Basic underlying earnings per share improved by 19.2% to 91.8 cents per share compared the same period last year. Mpact said this was a result of the increase in operating profit and unchanged finance costs. The Board of Mpact has declared an interim gross cash dividend of 26 cents per ordinary share, up 18.2% on the prior period’s interim dividend.
Mpact also announced today that it has entered into an agreement with the Industrial Development Corporation (IDC) to build a state-of-the-art polyethylene terephthalate (PET) recycling plant in Gauteng. The plant is due to be commissioned during the second half of 2015 at a total investment cost of R350 million. The business will be held in a newly-formed company, Mpact Polymers (Pty) Ltd, in which Mpact holds 79% and the IDC 21%.
The Group said that the trading environment in its first half was characterised by subdued GDP and consumer spending growth. A decline in fruit exports resulted in a reduced demand for fruit packaging. Further, escalation in input costs was above inflation, driven by rand depreciation, administered prices and wage settlements.
Mpact reported that higher average selling prices only partially offset raw material and distribution cost increases, leading to a decline in gross margin when compared to the same period in 2013. External sales volume grew 1.8% during the period.
Improved productivity and fixed cost saving across the Group helped to improve the operating profit margin to 6.8% from 6.7% in the comparable prior period.
Return on Capital Employed (ROCE), a key performance measure for Mpact, improved to 16.9% compared to 15.5% in the same period last year.
The R765-million upgrade of the Felixton paper mill, announced in March 2014, and which is due to be completed in 2017, progressed according to plan during the period under review.
Mpact improved its B-BBEE status from a Level 6 at 31 December 2013 to Level 5 as of March 2014.
In the Paper business, Mpact said revenue for the period was up 14.2% to R2.9 billion with external sales volume growth of 2.1%. Detpak SA, the business acquired in September 2013 contributed 0.9% to external sales volume growth.
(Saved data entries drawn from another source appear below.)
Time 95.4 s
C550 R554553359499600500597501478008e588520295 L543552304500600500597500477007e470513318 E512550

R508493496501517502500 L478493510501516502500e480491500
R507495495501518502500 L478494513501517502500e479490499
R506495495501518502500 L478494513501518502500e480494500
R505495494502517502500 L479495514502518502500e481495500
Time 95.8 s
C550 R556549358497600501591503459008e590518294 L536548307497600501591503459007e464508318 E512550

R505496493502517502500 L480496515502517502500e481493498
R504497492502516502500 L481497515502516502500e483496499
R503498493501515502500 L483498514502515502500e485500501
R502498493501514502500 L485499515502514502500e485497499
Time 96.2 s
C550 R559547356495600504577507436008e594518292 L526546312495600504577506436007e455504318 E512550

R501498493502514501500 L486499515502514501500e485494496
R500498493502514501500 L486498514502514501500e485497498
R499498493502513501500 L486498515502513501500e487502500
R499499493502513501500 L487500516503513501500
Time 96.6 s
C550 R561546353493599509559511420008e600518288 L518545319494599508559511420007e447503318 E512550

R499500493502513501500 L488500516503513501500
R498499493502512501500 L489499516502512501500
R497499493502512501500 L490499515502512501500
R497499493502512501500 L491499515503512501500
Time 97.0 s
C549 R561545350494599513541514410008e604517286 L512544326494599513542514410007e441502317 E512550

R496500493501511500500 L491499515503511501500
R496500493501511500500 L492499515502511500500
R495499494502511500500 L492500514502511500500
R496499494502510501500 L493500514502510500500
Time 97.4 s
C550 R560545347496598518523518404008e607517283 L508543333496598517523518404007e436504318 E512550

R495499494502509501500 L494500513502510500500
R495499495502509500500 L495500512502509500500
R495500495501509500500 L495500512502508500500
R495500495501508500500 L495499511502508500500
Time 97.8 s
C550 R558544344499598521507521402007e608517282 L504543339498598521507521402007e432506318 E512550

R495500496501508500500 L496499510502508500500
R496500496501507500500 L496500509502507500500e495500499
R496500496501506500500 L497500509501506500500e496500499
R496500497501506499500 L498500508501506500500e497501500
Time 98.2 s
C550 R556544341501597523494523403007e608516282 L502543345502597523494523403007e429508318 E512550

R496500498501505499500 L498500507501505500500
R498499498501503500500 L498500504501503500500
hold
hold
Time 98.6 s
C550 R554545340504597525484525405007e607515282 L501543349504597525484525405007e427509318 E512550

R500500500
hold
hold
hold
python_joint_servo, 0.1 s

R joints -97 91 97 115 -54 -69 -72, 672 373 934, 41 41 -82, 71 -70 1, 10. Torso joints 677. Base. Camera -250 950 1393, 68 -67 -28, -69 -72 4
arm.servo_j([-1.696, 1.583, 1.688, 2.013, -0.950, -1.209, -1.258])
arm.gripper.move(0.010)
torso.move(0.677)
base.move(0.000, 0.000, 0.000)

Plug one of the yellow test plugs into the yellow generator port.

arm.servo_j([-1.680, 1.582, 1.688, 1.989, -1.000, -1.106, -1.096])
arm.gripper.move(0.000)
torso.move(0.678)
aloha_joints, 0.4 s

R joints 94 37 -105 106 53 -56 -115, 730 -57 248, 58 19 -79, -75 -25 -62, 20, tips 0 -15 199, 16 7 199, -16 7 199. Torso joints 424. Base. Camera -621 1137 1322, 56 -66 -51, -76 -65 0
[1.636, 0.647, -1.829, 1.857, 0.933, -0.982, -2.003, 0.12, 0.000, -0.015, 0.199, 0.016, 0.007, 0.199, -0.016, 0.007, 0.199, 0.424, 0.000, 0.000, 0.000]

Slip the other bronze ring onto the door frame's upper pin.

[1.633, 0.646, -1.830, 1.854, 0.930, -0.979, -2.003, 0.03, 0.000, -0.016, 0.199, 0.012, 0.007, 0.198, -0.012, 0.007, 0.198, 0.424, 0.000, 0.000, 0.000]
Underlying operating profit increased by 11.7% to R280.7 million (June 2013: R251.3 million). Productivity improvements resulting from recent investments in the Corrugated business, as well as fixed cost savings across the Paper business, partially offset the under-recovery of increased raw material costs.
In the Plastics business, revenue increased by 10.4% to R1.1 billion due to higher average selling prices. Sales volumes measured in tons were in line with the comparable prior period, with good volume growth in bins and crates offset by a decline in certain products in the FMCG business due to rationalisation.
Underlying operating profit increased by 28.0% to R43.9 million (June 2013: R34.3 million) with margins increasing to 4.1% from 3.5% as a result of a more favourable product mix and management of fixed costs.
The Group’s net debt at 30 June 2014 was R1.4 billion, a decrease of R76 million from 30 June 2013. Average net debt was 4.4% lower than the comparable prior period with gearing of 32.5% (June 2013: 35.6%)
To meet changing operational requirements and to remain competitive within the Mpact Plastics FMCG business, agreement has been reached with all affected parties to close the converting factory situated in Robertville, Gauteng and relocate certain plant to other Plastics operations. The closure is expected to be completed by the end of the 2014 financial year at an estimated non-recurring cost of R23 million, which will be accounted for in the second half.
The direct financial cost of the four-week-long industrywide strike that affected six plastics converting operations during July is estimated to be R20 million, which may be partly recovered during the balance of the year.
Comment on the first half by Bruce Strong, chief executive officer of Mpact Limited: “Mpact’s results for the first half of 2014 reflect the Group’s resilience, established market positions and the benefits derived from investments made over past years to improve productivity.
“We continue to identify investment opportunities that offer the prospect of enhanced shareholder returns while meeting our other strategic objectives.
“In the second half of 2014 we expect a significant challenge to recover cost inflation while economic growth remains modest. Despite this we remain confident in our strategy, well established market positions and ability to generate shareholder returns.”